Même s’il avait embarqué la poupée que je voulais récupérer pour mes propres fins, ça m’a rasséréné. C’était peut-être aussi bien qu’il en soit ainsi. Elle aurait une vie propre, passant de main en main. Elle ne m’appartenait plus.

C’est un an plus tard, quand je me suis installé seul dans un appartement, que je me suis enfin payé une poupée. Neuve. J’avais économisé, et surtout eu le temps de réfléchir. Suffisamment pour avoir la certitude que ma sexualité passerait, à l’avenir, d’une manière ou d’une autre, même si ça n’était pas exclusif, par les poupées. Elle m’attendait toute la journée, et le soir, elle se donnait à moi quand je rentrais.

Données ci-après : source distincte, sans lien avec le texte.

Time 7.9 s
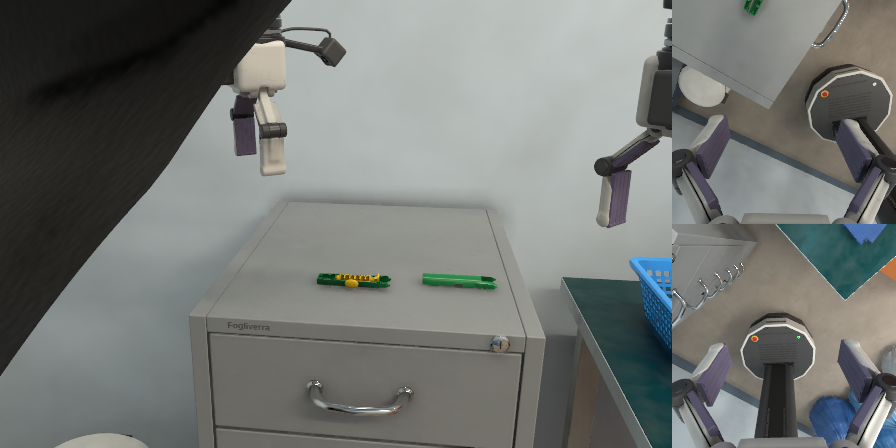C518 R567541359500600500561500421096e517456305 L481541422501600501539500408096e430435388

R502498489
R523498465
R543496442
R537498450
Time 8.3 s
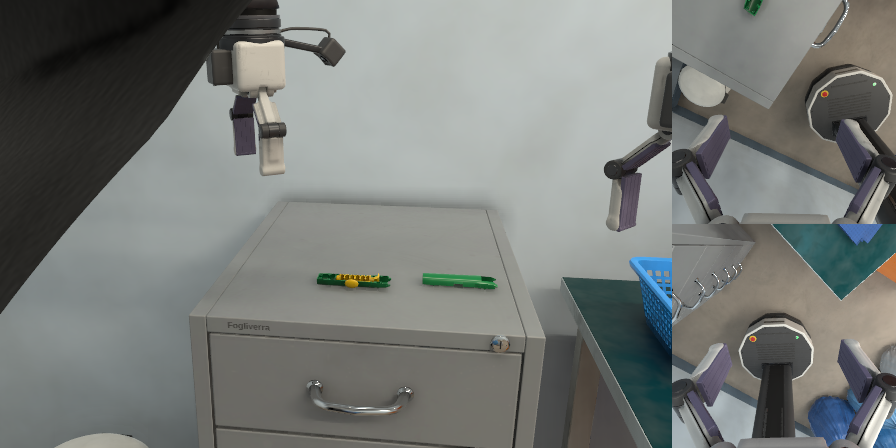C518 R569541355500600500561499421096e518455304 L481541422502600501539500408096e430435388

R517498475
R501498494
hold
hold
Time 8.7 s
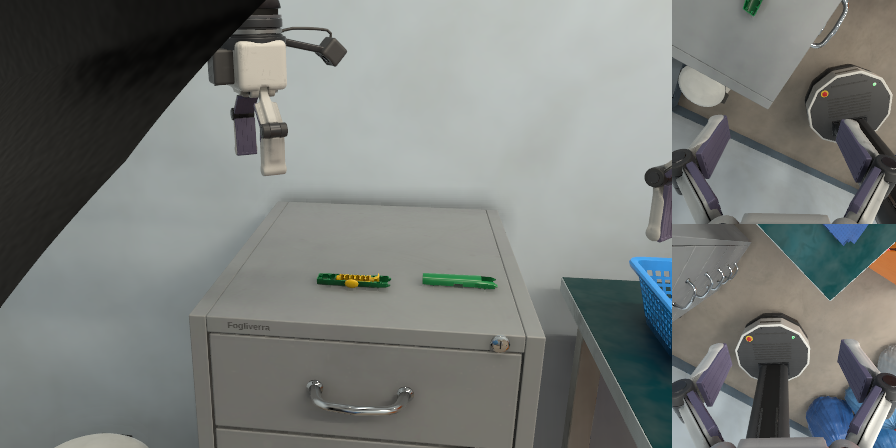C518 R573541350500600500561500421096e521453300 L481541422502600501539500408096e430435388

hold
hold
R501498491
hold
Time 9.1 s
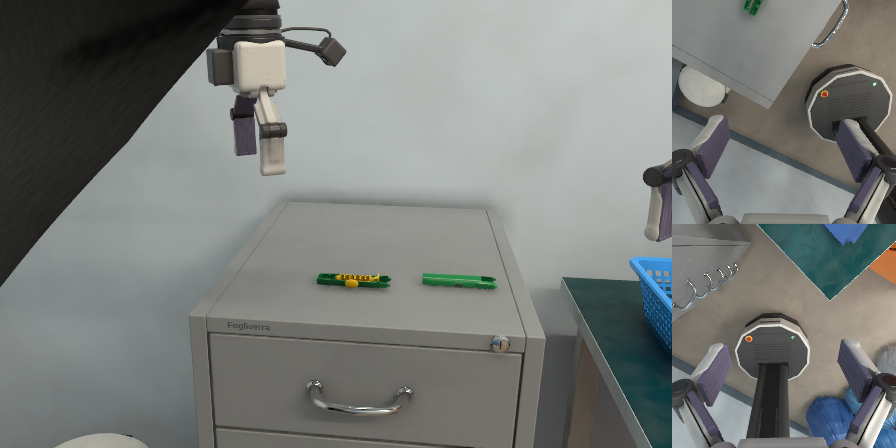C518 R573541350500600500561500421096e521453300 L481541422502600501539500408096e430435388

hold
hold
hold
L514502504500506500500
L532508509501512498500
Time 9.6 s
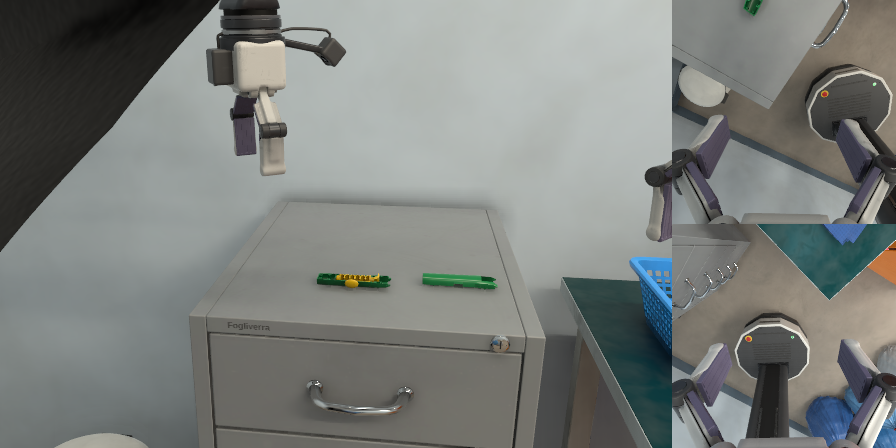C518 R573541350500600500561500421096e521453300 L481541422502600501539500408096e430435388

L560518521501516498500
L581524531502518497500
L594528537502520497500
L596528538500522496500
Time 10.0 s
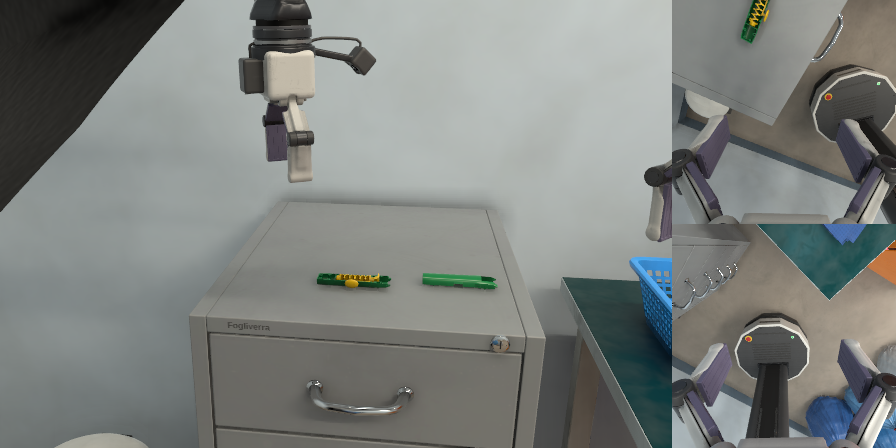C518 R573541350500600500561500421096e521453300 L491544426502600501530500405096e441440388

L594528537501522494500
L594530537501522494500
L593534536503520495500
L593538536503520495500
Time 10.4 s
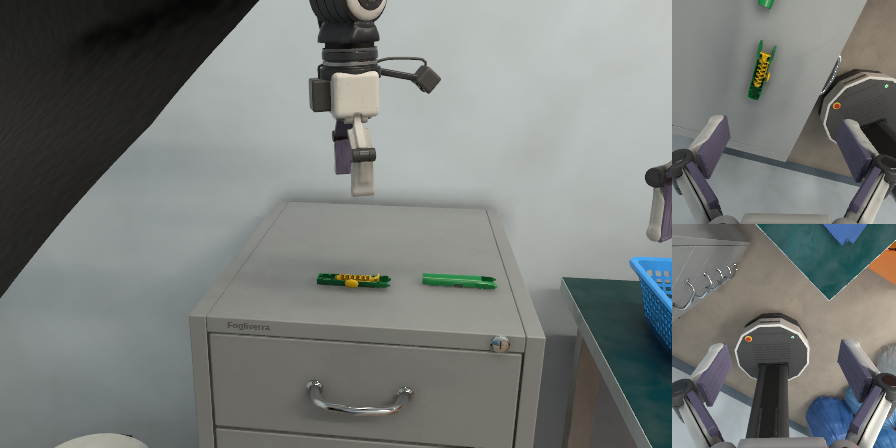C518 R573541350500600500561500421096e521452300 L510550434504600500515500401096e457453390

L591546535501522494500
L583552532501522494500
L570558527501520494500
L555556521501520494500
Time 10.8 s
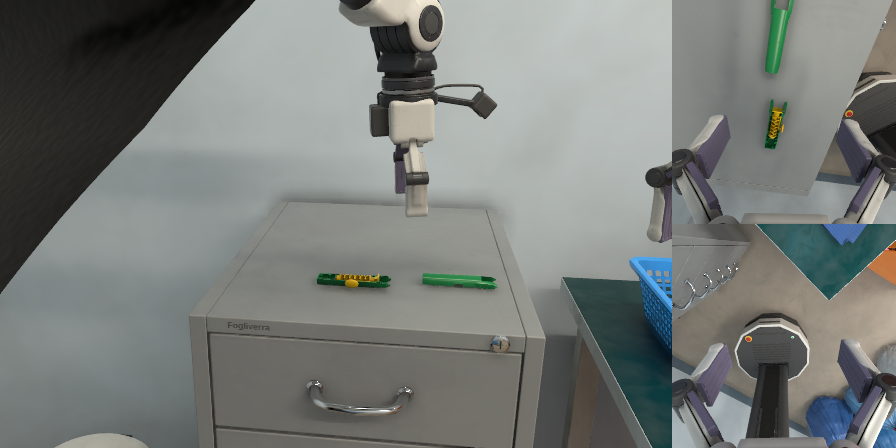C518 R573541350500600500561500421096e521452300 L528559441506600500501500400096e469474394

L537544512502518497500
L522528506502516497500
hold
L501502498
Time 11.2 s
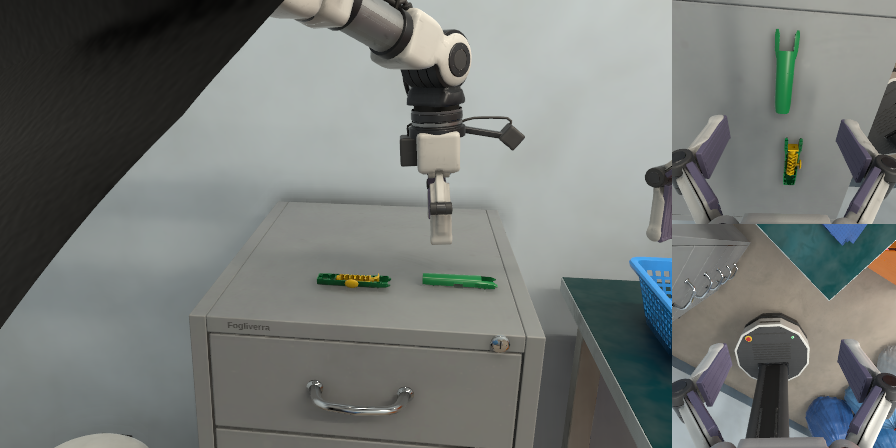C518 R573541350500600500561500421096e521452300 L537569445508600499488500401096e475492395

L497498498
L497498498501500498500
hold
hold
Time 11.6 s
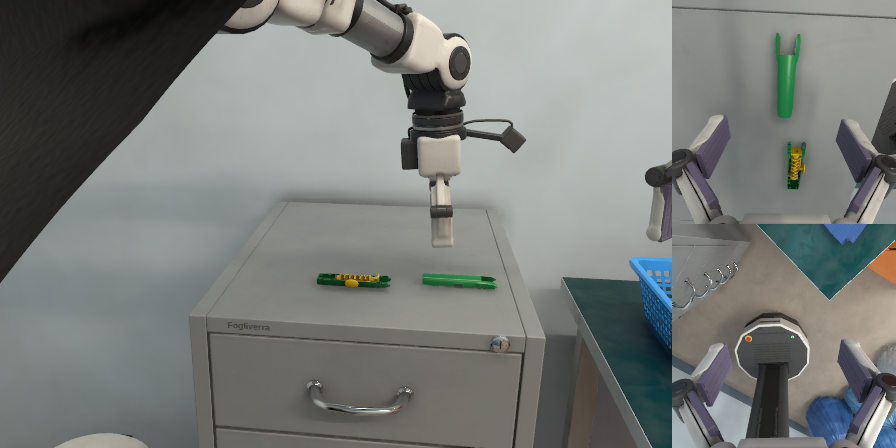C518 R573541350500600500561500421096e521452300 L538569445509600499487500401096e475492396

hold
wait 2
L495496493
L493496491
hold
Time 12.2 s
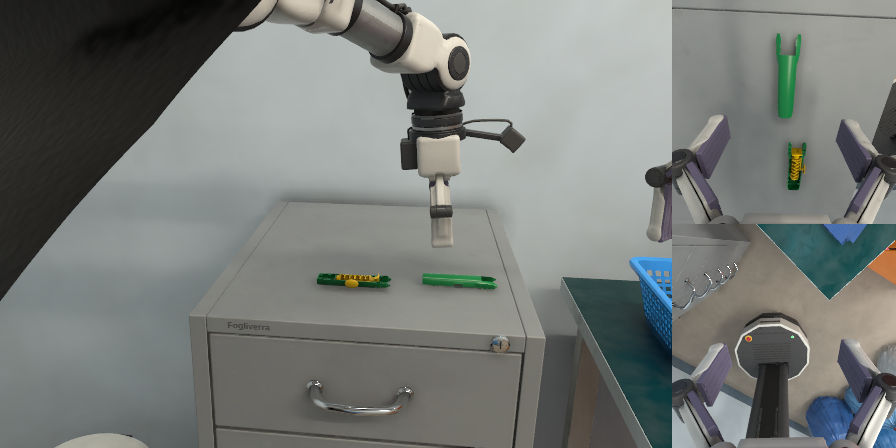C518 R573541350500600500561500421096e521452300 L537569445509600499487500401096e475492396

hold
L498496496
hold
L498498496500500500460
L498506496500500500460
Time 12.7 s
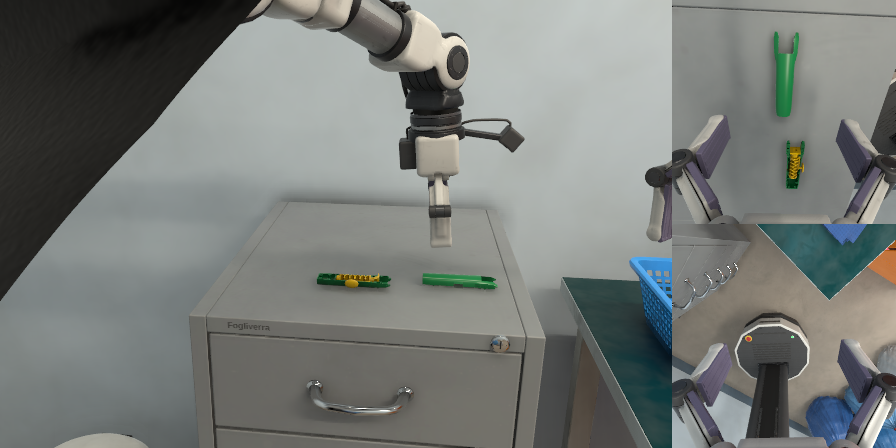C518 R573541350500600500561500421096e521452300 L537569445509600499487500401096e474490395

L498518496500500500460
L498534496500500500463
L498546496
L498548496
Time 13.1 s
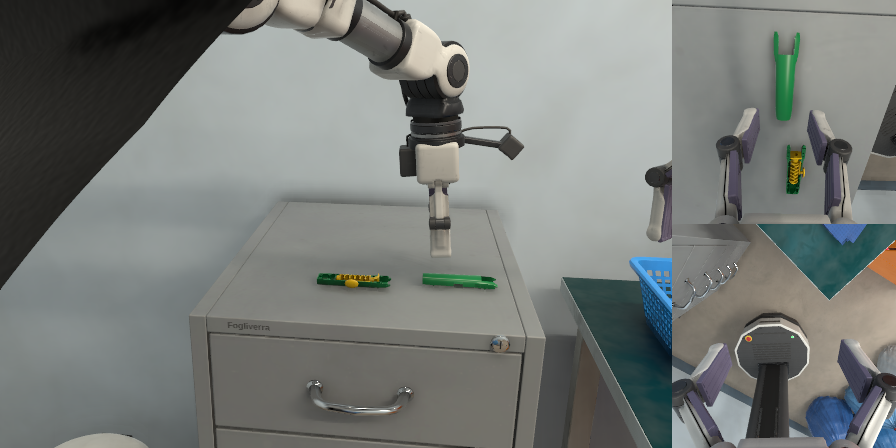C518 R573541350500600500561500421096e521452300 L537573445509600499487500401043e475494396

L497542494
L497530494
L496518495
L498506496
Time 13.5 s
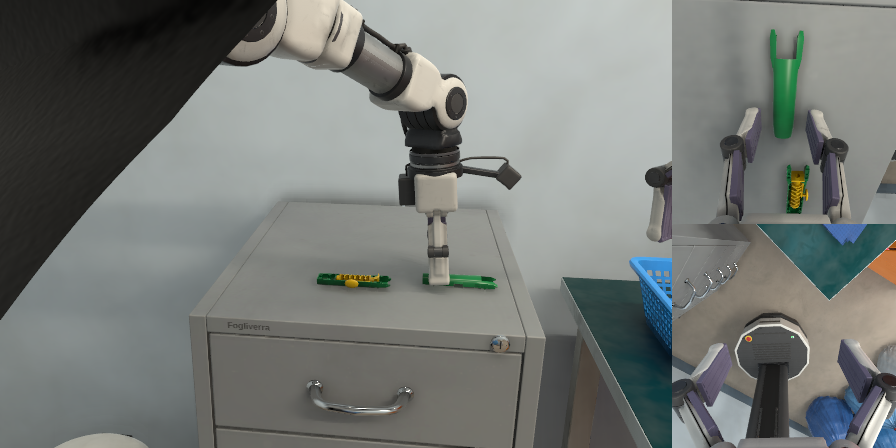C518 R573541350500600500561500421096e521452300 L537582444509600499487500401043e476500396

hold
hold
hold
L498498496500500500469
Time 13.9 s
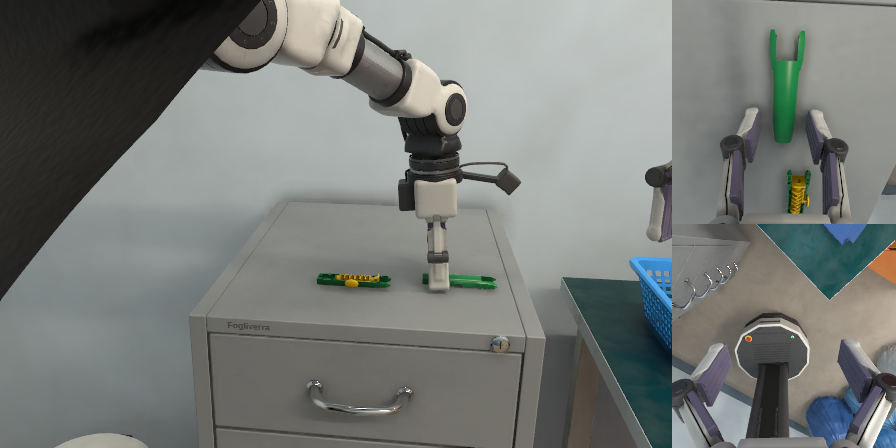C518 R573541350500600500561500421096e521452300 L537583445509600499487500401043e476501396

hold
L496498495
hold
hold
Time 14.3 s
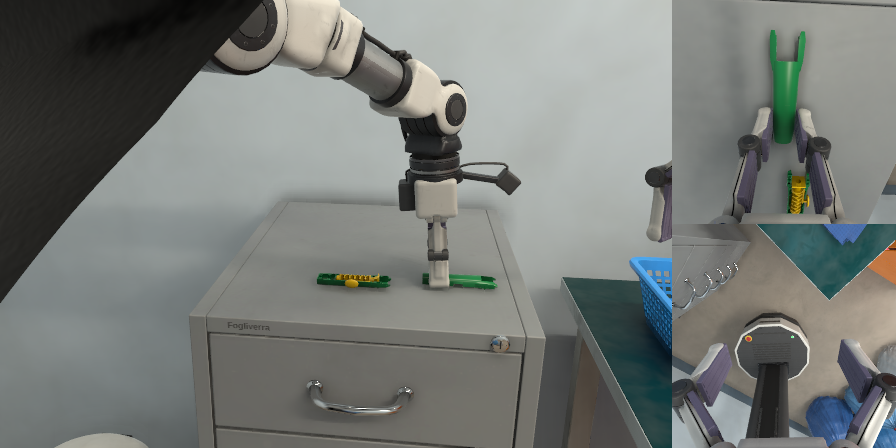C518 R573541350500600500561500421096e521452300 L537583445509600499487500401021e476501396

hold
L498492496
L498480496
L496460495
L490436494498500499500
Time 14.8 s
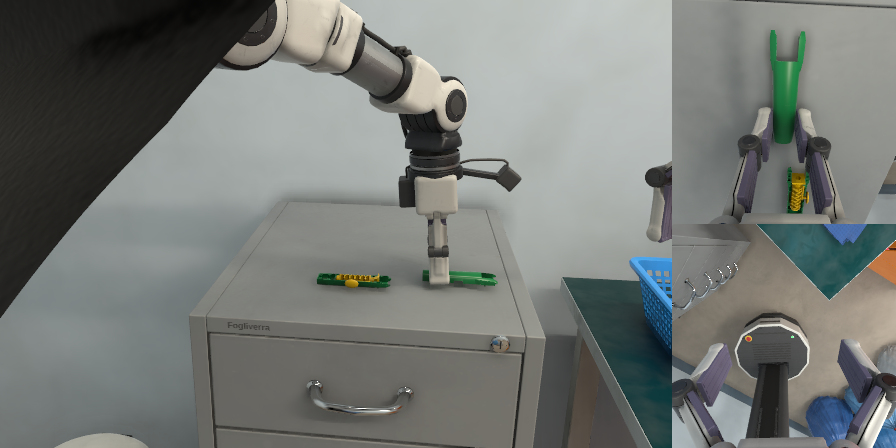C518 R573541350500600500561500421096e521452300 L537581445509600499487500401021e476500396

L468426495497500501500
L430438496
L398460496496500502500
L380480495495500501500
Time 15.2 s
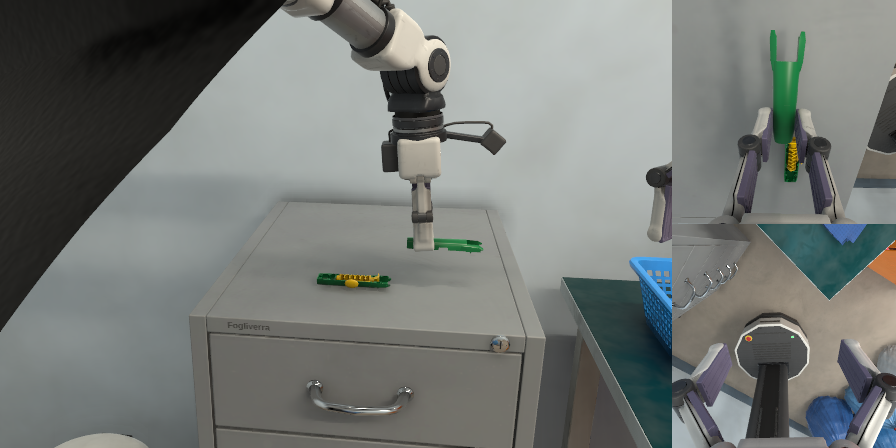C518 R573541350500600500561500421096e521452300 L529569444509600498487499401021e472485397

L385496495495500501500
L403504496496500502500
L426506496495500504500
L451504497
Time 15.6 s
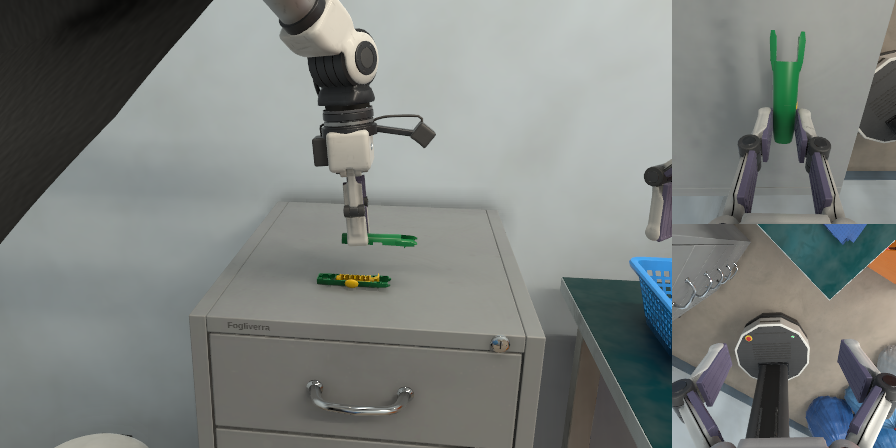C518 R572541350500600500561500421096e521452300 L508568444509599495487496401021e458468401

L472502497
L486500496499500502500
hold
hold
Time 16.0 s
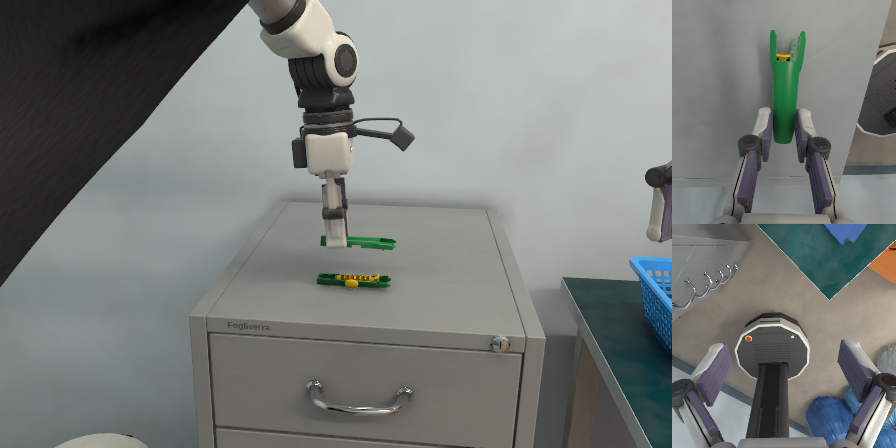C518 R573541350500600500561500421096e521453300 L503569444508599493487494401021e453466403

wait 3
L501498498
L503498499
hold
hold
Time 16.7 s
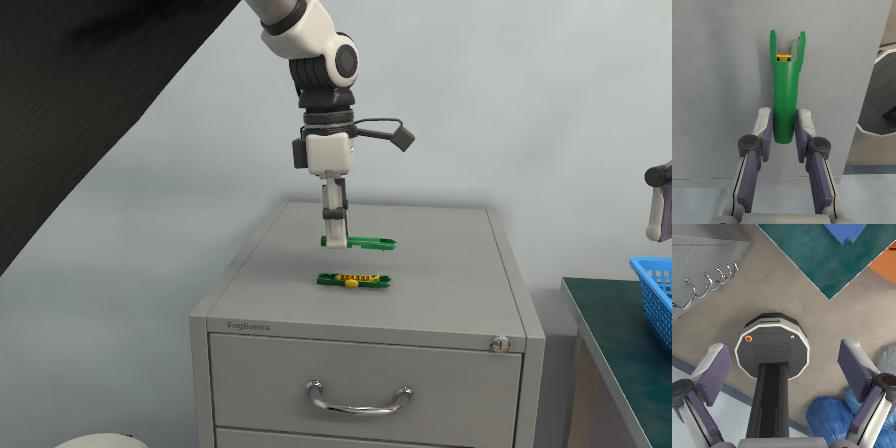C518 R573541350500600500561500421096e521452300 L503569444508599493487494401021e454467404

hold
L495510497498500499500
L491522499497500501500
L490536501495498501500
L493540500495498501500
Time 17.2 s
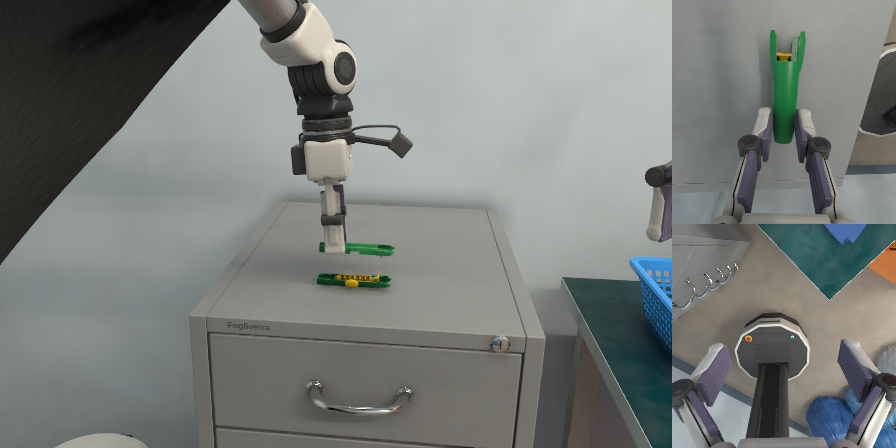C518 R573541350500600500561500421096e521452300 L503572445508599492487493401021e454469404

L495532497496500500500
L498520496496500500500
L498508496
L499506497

Elle a vite eu une compagne.

Je repensais souvent à l’homme que j’avais croisé. C’était sans doute en partie grâce à lui que j’étais devenu ce que j’étais devenu. Son double en fait. Il savait certainement, quand il m’avait offert la poupée, qu’il m’avait converti. Que je deviendrais, un jour, comme lui. J’avais envie de rentrer à nouveau en contact avec lui, lui dire que j’étais comme lui, son semblable, son frère. Mais je ne l’ai jamais fait. Chacun vivait son amour des poupées d’une manière qui lui était unique. Nous étions tous semblables et tous différents. Nous, les amateurs de poupées.